А в Петербурге в это время происходила расправа над нашим университетом. Ректор, либеральный и гуманный И. Е. Андреевский, был смещен, и на его место назначен профессор философии и психологии нашего, филологического, факультета, Михаил Иванович Владиславлев. Это был грузный мужчина с лицом уездного лабазника, раскосые глаза глядели в стороны. Воззрений держался самых охранительных, был туп, свиреп и привержен к начальству. Он начал усердную чистку университета. Исключил, без объяснения причин, несколько сот студентов, — всех, которые были сколько-нибудь на примете у полиции; в первую очередь были исключены переписанные во время добролюбовской демонстрации. Студенты эти, совершенно для себя неожиданно, получили по месту жительства свои бумаги с уведомлением, что они уволены из университета. В числе уволенных был, как я уж рассказывал, Печерников. Уволен был также Шлепянов. Он уехал в Париж и поступил там в медицинскую школу.

Ряд курьезных переделок был произведен Владиславлевым в здании университета. Вправо от парадного входа, в нижнем этаже, шли обширные раздевальные помещения, уставленные рядами вешалок, с огромными окнами на улицу. В конце раздевальной дверь вела в обширную студенческую библиотеку-читальню. Фундаментальная, научная библиотека помещалась наверху, а тут на столах были разложены все выходившие в России журналы и газеты, выдавалась студентам беллетристика, публицистика и ходовые в студенчестве книги для собственного чтения, а не для научной работы. Заведывал студенческою читальнею Алексей Кириллович Кириллов, милый человек в темных очках, остроумный, большой приятель всех студентов. В задней части нижнего этажа, выходившей окнами на двор, помещался студенческий буфет.

Владиславлев решил, что от читальни и буфета один только вред: они способствуют общению между студентами, взаимному знакомству, разговорам.
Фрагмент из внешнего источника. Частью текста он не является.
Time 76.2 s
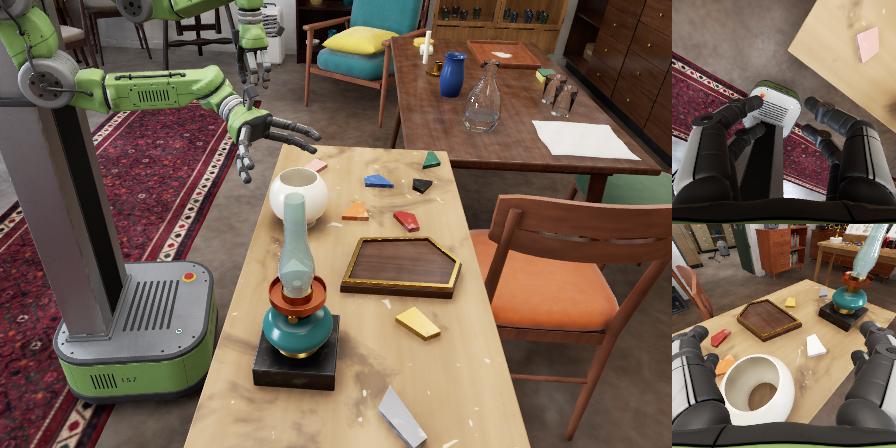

Между тем первый же параграф университетского устава гласил: «Студент есть отдельный посетитель университета», — значит, всякое общение студентов между собою являлось нежелательным. Владиславлев закрыл студенческую читальню, все книги перевел в фундаментальную библиотеку, а выдачу их подчинил обычным правилам: текущих газет, журналов и беллетристики не выдавать. Пришлось ввести себе в бюджет новую расходную статью, — по пятачку в день на кружку пива: номер газеты стоил пятак, а в портерной за тот же пятак можно было читать все газеты и еженедельные журналы, и в придачу — кружка пива. Буфет университетский тоже был закрыт, нам предоставлено было питаться где угодно. Глухая стена без дверей отгородила переднюю часть нижнего помещения от задней. В передней части были устроены вешалки для физико-математического и восточного факультетов, в задней — для юридического и историко-филологического. В первое помещение можно было попасть только с улицы, во второе — только со двора. Это тоже во избежание «скопа».
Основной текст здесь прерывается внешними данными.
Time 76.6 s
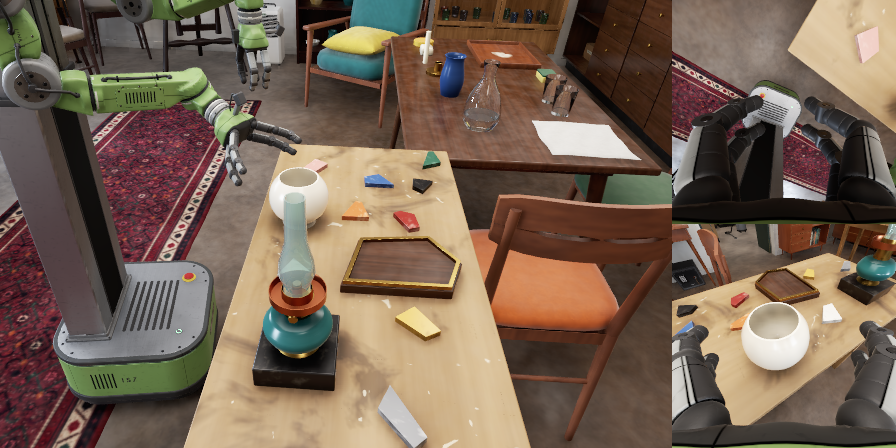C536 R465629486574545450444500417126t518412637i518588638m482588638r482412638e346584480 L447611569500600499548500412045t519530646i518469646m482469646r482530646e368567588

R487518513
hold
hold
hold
Воротившись с каникул осенью, мы, по старой привычке, спешили в читальню, открывали дверь и в изумлении останавливались: вместо читальни был большой, великолепно оборудованный… ватерклозет! Кафельный пол, белые писсуары, желтые двери уютных каюток. Нужно же было придумать! Ходила острота, что в Петербургском университете произошли две соответственных перемены: вместо Андреевского — Владиславлев и вместо читальни — ватерклозет.